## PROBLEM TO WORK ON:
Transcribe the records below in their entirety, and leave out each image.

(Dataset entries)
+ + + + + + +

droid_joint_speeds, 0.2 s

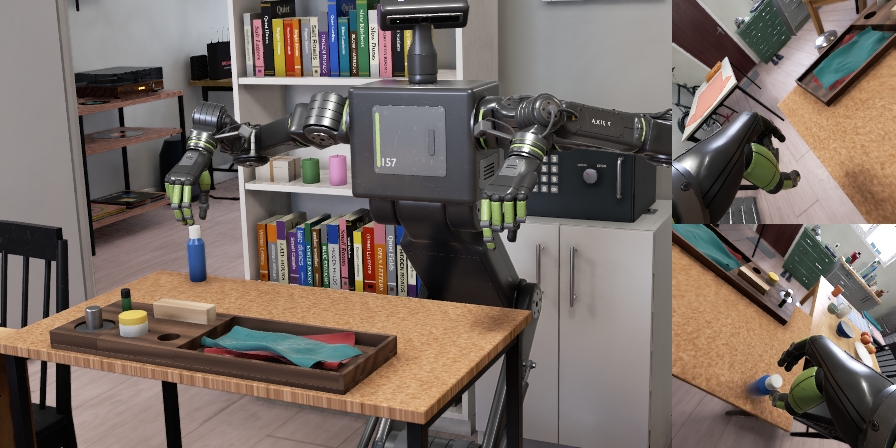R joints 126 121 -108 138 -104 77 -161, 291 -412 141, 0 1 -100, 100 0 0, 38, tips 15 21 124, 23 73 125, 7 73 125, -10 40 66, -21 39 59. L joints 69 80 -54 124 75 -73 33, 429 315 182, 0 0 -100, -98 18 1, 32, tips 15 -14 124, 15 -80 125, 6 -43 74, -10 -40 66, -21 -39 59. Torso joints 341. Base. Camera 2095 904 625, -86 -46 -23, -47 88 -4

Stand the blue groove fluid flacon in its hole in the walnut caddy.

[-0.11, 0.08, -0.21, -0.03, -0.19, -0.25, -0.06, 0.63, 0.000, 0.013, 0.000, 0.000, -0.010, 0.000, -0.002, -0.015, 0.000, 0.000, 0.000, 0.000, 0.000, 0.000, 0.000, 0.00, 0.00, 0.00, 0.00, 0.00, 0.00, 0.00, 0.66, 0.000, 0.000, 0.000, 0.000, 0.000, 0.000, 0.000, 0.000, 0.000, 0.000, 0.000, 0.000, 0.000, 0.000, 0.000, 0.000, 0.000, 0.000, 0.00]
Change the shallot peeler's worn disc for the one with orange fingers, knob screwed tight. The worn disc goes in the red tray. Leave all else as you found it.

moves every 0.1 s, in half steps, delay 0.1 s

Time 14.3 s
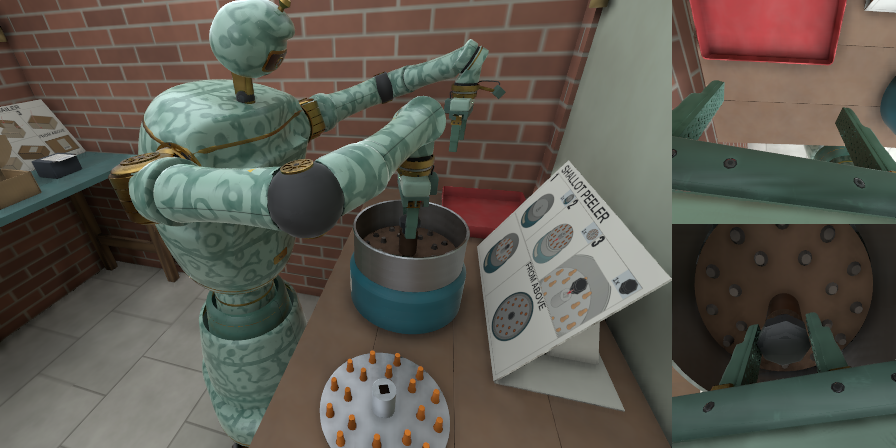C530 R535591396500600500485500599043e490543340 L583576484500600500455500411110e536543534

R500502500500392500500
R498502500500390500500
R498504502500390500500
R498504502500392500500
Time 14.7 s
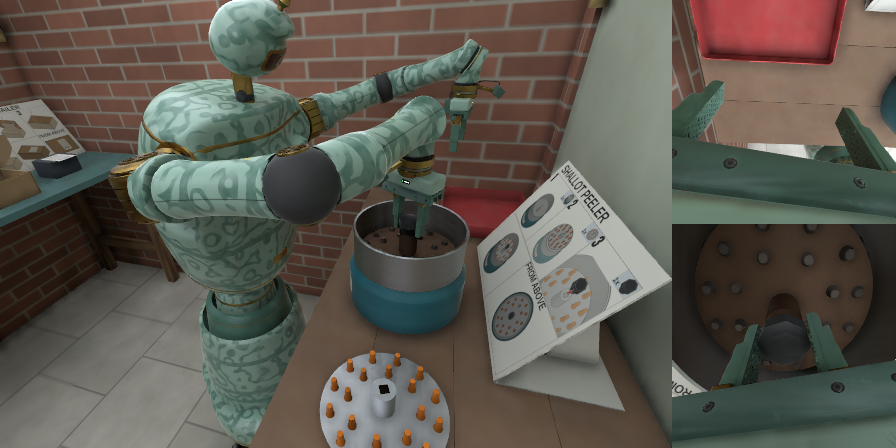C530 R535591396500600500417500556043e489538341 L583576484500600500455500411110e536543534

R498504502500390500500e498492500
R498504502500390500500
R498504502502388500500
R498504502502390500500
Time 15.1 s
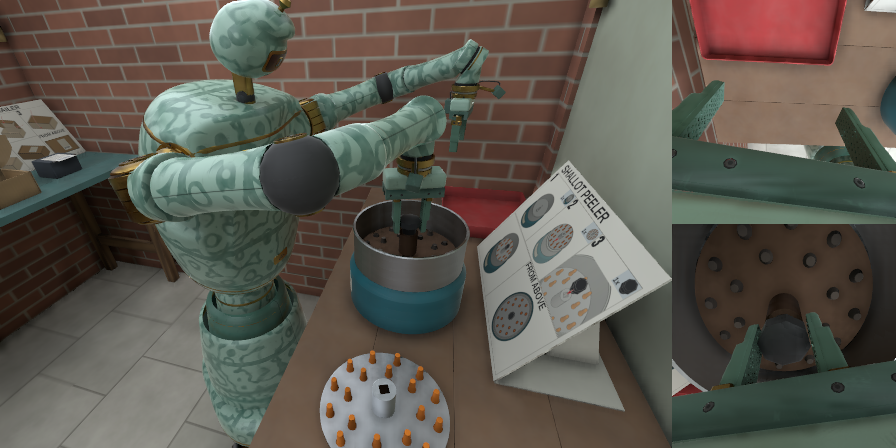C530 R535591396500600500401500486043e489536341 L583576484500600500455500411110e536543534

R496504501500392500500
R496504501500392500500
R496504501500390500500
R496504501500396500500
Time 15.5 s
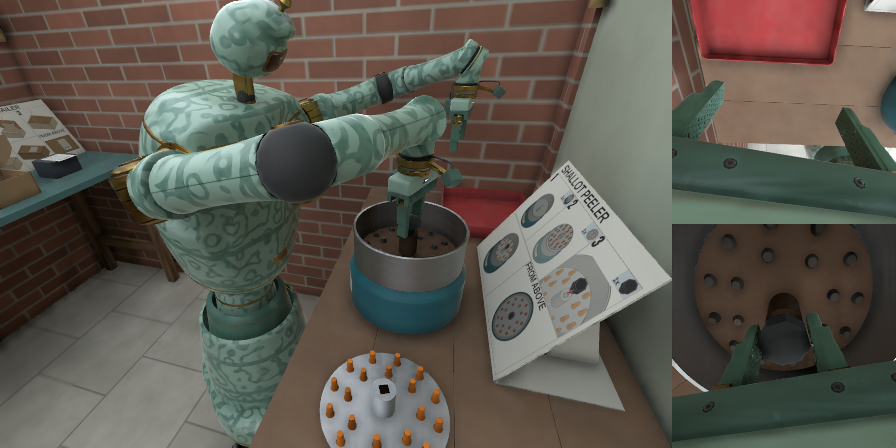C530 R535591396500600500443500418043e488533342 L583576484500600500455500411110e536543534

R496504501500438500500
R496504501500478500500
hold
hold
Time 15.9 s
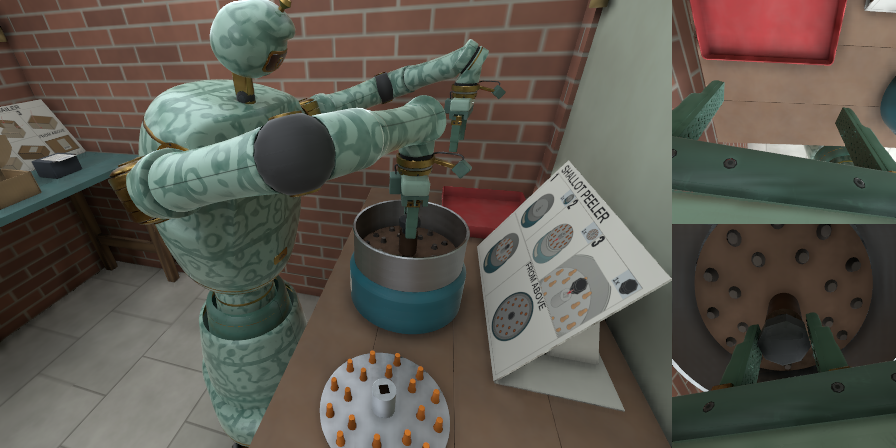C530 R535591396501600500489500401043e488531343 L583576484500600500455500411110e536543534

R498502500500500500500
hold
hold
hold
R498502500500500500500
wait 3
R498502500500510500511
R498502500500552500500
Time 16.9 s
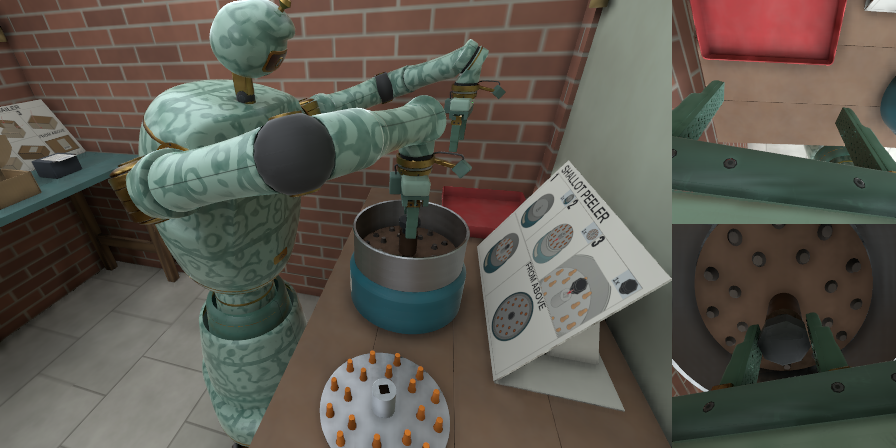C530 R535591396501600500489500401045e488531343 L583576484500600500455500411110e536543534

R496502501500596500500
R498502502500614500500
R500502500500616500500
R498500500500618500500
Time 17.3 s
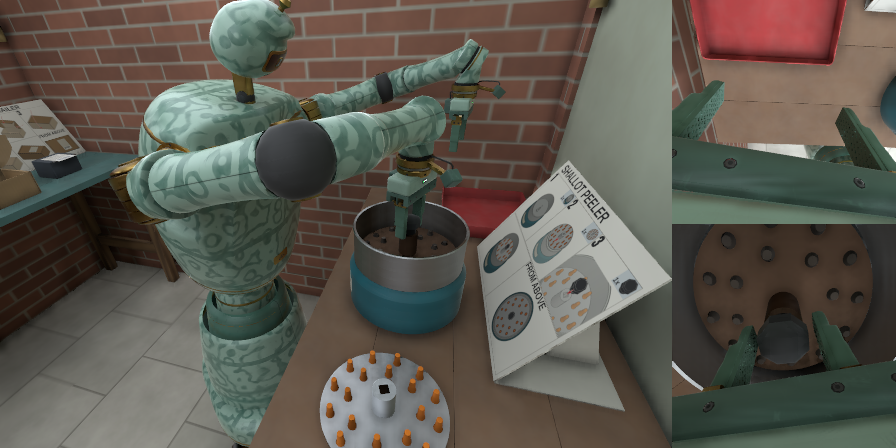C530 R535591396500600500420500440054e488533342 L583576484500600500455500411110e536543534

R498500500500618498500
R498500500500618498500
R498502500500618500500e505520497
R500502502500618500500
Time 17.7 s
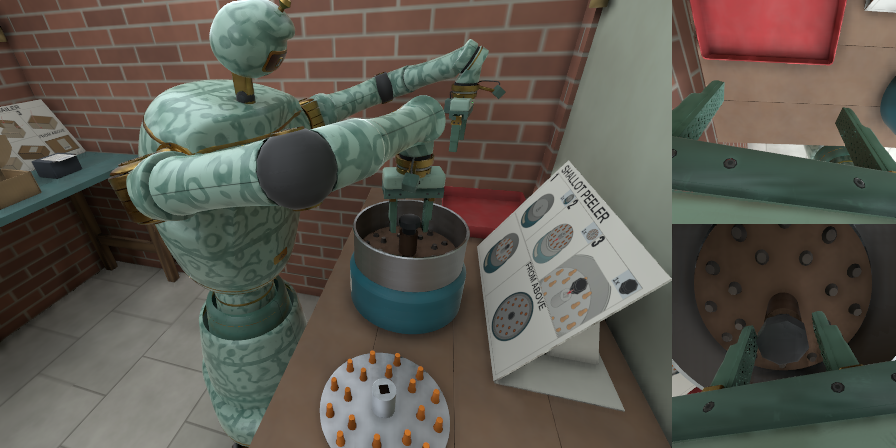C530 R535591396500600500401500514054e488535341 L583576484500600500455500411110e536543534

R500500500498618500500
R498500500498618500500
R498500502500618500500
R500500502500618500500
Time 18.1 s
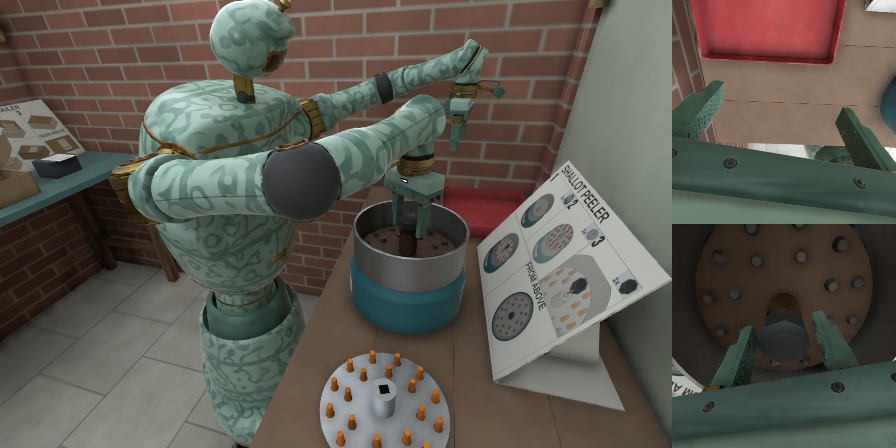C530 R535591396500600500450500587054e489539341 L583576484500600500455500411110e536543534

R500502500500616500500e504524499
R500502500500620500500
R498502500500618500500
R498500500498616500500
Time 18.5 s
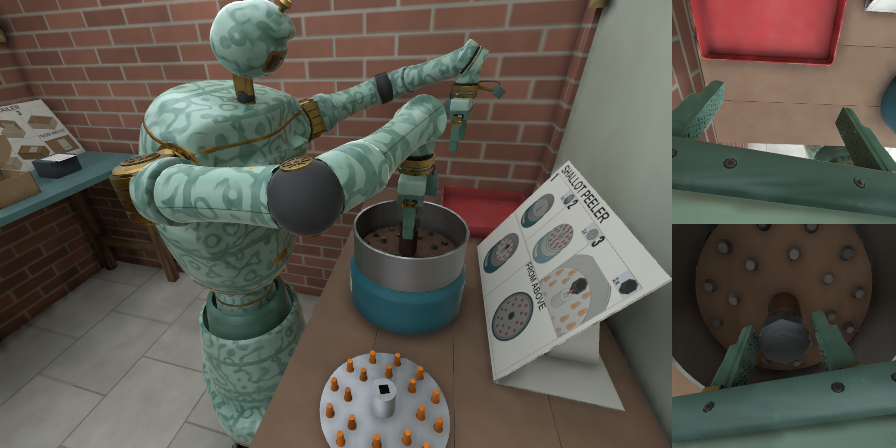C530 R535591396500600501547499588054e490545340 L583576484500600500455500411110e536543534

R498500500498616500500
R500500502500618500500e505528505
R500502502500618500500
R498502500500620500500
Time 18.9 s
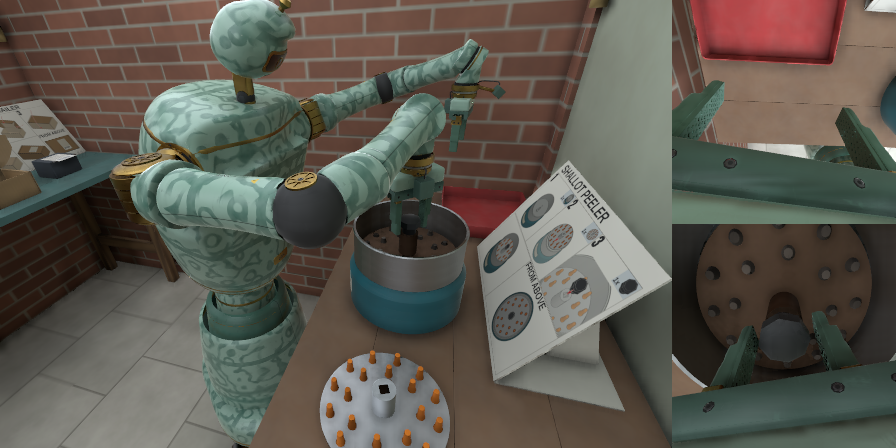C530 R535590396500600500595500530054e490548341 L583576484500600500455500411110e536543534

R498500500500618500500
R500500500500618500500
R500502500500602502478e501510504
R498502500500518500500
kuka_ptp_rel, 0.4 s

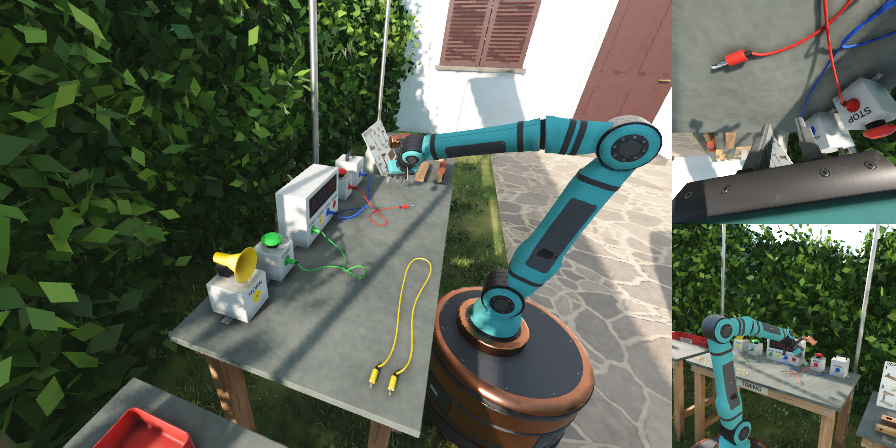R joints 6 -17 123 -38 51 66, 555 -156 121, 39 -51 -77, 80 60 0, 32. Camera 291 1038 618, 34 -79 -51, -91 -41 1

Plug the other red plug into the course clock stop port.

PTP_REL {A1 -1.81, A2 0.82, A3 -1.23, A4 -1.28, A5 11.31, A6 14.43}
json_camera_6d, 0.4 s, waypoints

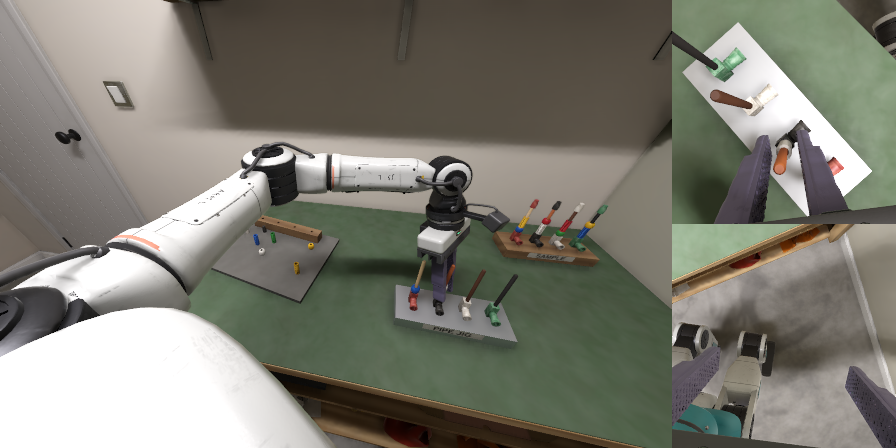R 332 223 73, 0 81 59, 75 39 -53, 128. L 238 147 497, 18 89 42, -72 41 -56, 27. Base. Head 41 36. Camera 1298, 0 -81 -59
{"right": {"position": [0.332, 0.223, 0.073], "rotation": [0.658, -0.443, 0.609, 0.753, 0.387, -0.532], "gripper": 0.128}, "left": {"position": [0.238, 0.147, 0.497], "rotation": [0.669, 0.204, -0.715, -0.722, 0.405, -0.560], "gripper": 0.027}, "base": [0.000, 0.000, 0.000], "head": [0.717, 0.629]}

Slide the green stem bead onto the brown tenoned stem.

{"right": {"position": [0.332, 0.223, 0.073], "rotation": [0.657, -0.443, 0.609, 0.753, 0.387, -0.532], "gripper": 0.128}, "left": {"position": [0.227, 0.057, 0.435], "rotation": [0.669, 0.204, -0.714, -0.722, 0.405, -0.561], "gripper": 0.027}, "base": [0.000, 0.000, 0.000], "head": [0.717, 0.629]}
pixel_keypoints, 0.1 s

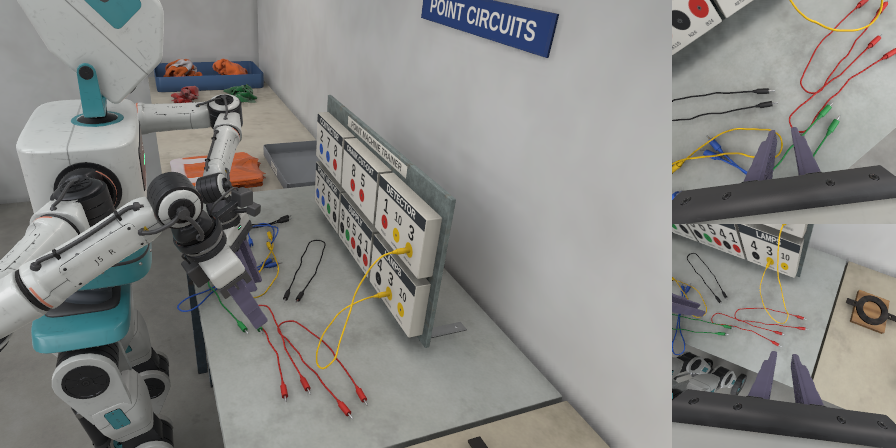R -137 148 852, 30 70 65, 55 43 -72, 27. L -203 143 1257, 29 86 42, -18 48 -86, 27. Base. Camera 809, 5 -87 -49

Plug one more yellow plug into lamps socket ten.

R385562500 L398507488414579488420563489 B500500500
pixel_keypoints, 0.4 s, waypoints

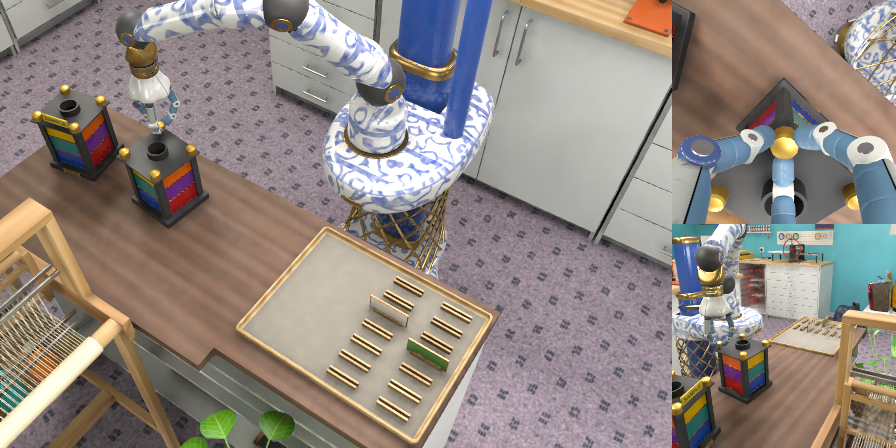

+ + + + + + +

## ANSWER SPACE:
droid_joint_speeds, 0.2 s

R joints 126 121 -108 138 -104 77 -161, 291 -412 141, 0 1 -100, 100 0 0, 38, tips 15 21 124, 23 73 125, 7 73 125, -10 40 66, -21 39 59. L joints 69 80 -54 124 75 -73 33, 429 315 182, 0 0 -100, -98 18 1, 32, tips 15 -14 124, 15 -80 125, 6 -43 74, -10 -40 66, -21 -39 59. Torso joints 341. Base. Camera 2095 904 625, -86 -46 -23, -47 88 -4

Stand the blue groove fluid flacon in its hole in the walnut caddy.

[-0.11, 0.08, -0.21, -0.03, -0.19, -0.25, -0.06, 0.63, 0.000, 0.013, 0.000, 0.000, -0.010, 0.000, -0.002, -0.015, 0.000, 0.000, 0.000, 0.000, 0.000, 0.000, 0.000, 0.00, 0.00, 0.00, 0.00, 0.00, 0.00, 0.00, 0.66, 0.000, 0.000, 0.000, 0.000, 0.000, 0.000, 0.000, 0.000, 0.000, 0.000, 0.000, 0.000, 0.000, 0.000, 0.000, 0.000, 0.000, 0.000, 0.00]
Change the shallot peeler's worn disc for the one with orange fingers, knob screwed tight. The worn disc goes in the red tray. Leave all else as you found it.

moves every 0.1 s, in half steps, delay 0.1 s

Time 14.3 s
C530 R535591396500600500485500599043e490543340 L583576484500600500455500411110e536543534

R500502500500392500500
R498502500500390500500
R498504502500390500500
R498504502500392500500
Time 14.7 s
C530 R535591396500600500417500556043e489538341 L583576484500600500455500411110e536543534

R498504502500390500500e498492500
R498504502500390500500
R498504502502388500500
R498504502502390500500
Time 15.1 s
C530 R535591396500600500401500486043e489536341 L583576484500600500455500411110e536543534

R496504501500392500500
R496504501500392500500
R496504501500390500500
R496504501500396500500
Time 15.5 s
C530 R535591396500600500443500418043e488533342 L583576484500600500455500411110e536543534

R496504501500438500500
R496504501500478500500
hold
hold
Time 15.9 s
C530 R535591396501600500489500401043e488531343 L583576484500600500455500411110e536543534

R498502500500500500500
hold
hold
hold
R498502500500500500500
wait 3
R498502500500510500511
R498502500500552500500
Time 16.9 s
C530 R535591396501600500489500401045e488531343 L583576484500600500455500411110e536543534

R496502501500596500500
R498502502500614500500
R500502500500616500500
R498500500500618500500
Time 17.3 s
C530 R535591396500600500420500440054e488533342 L583576484500600500455500411110e536543534

R498500500500618498500
R498500500500618498500
R498502500500618500500e505520497
R500502502500618500500
Time 17.7 s
C530 R535591396500600500401500514054e488535341 L583576484500600500455500411110e536543534

R500500500498618500500
R498500500498618500500
R498500502500618500500
R500500502500618500500
Time 18.1 s
C530 R535591396500600500450500587054e489539341 L583576484500600500455500411110e536543534

R500502500500616500500e504524499
R500502500500620500500
R498502500500618500500
R498500500498616500500
Time 18.5 s
C530 R535591396500600501547499588054e490545340 L583576484500600500455500411110e536543534

R498500500498616500500
R500500502500618500500e505528505
R500502502500618500500
R498502500500620500500
Time 18.9 s
C530 R535590396500600500595500530054e490548341 L583576484500600500455500411110e536543534

R498500500500618500500
R500500500500618500500
R500502500500602502478e501510504
R498502500500518500500
kuka_ptp_rel, 0.4 s

R joints 6 -17 123 -38 51 66, 555 -156 121, 39 -51 -77, 80 60 0, 32. Camera 291 1038 618, 34 -79 -51, -91 -41 1

Plug the other red plug into the course clock stop port.

PTP_REL {A1 -1.81, A2 0.82, A3 -1.23, A4 -1.28, A5 11.31, A6 14.43}
json_camera_6d, 0.4 s, waypoints

R 332 223 73, 0 81 59, 75 39 -53, 128. L 238 147 497, 18 89 42, -72 41 -56, 27. Base. Head 41 36. Camera 1298, 0 -81 -59
{"right": {"position": [0.332, 0.223, 0.073], "rotation": [0.658, -0.443, 0.609, 0.753, 0.387, -0.532], "gripper": 0.128}, "left": {"position": [0.238, 0.147, 0.497], "rotation": [0.669, 0.204, -0.715, -0.722, 0.405, -0.560], "gripper": 0.027}, "base": [0.000, 0.000, 0.000], "head": [0.717, 0.629]}

Slide the green stem bead onto the brown tenoned stem.

{"right": {"position": [0.332, 0.223, 0.073], "rotation": [0.657, -0.443, 0.609, 0.753, 0.387, -0.532], "gripper": 0.128}, "left": {"position": [0.227, 0.057, 0.435], "rotation": [0.669, 0.204, -0.714, -0.722, 0.405, -0.561], "gripper": 0.027}, "base": [0.000, 0.000, 0.000], "head": [0.717, 0.629]}
pixel_keypoints, 0.1 s

R -137 148 852, 30 70 65, 55 43 -72, 27. L -203 143 1257, 29 86 42, -18 48 -86, 27. Base. Camera 809, 5 -87 -49

Plug one more yellow plug into lamps socket ten.

R385562500 L398507488414579488420563489 B500500500
pixel_keypoints, 0.4 s, waypoints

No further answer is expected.